Organizm probably wasn’t made with high ambitions, although its helmer (Richard Jefferies) is responsible for one of my favorite underseen ‘80s meanies, Scarecrows. There’s nothing horrifying about the film, which is probably more to do with the filmmaking restrictions of crafting a quickie for a two-hour timeblock timed for commercials advertising Scare Tactics. The concept has some juice to it and anything somewhat Blob-related works to a certain extent, but the film doesn’t ever exceed its expectations. It works for 90 minutes. Then ends. 

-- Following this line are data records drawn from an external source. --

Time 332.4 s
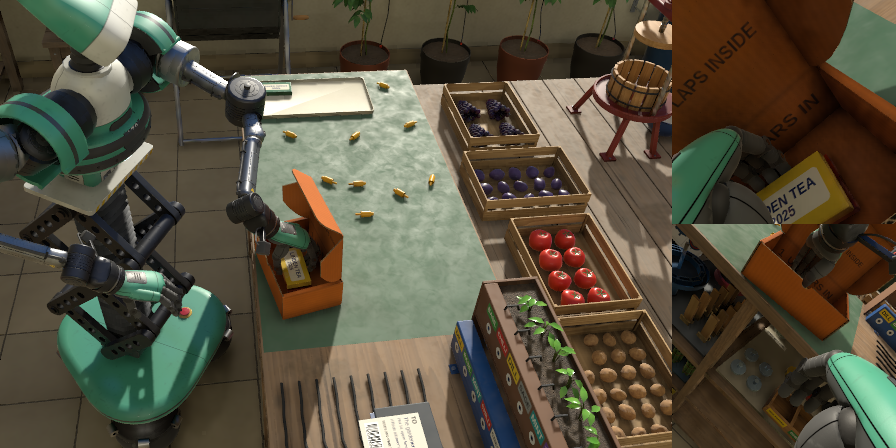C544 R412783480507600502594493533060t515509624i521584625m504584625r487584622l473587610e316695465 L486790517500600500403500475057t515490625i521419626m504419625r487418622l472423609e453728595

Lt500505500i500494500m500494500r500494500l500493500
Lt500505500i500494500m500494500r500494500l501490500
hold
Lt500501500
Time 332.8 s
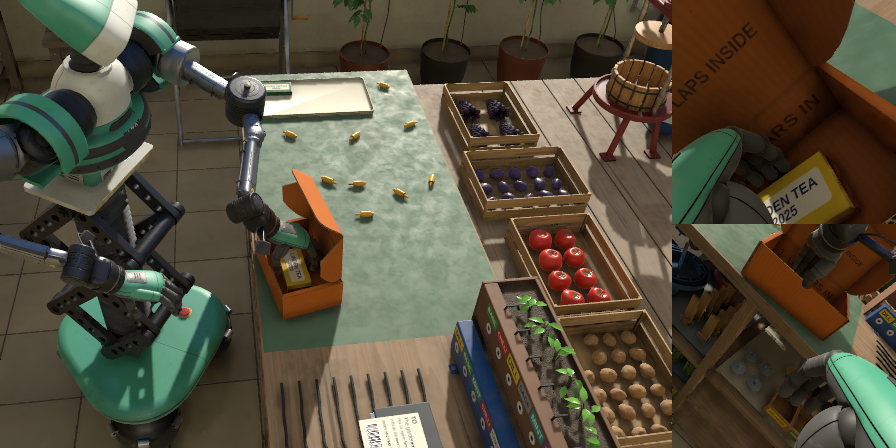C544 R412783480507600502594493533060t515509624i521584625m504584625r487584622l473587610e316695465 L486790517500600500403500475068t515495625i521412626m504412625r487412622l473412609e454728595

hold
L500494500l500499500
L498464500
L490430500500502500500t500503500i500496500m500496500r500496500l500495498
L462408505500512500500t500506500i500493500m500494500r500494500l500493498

I don’t remember much else.


High Points
While there are plenty of misses (not missus) in the cast, the performances are overall strong enough in that the actors take their roles seriously
Low Points
Sorry, Day of the Dead '08 :  It appears you’ve lost the one superlative you wore so well: Organizm takes the crown for Worst CGI Gunshot To the Head of all time
Lessons Learned
It’s okay to let a man rub blood all over your naked body if your husband died thirteen hours earlier, providing there’s a heavy soundtrack of Native American chanting to make the mood classy

Always know where to find a projector
Never underestimate the importance of upper arm strength, particularly if you don’t otherwise possess any movement in your lower half
Rent/Bury/Buy
Well don’t rent it, since any Netflix subscriber can see the film on Instant Watch and SyFy recerivers will probably catch it (sans one awkward moment of nudity) on a Sunday marathon. As far as made-for-cable obscurity or European television market thrillers go, Organizm is just fine. The acting is believable enough, the biology sound (to my 9th grade A- grade experience) and save for the typical SyFy CGI, some of the effects are decent. I doubt I’ll ever seek out Organizm for a second viewing but those fans of science-y time fillers shouldn’t hate me too much if I suggest not switching the channel if nothing else is on. Nothing special, but acceptable for those with a particular computer flavored taste.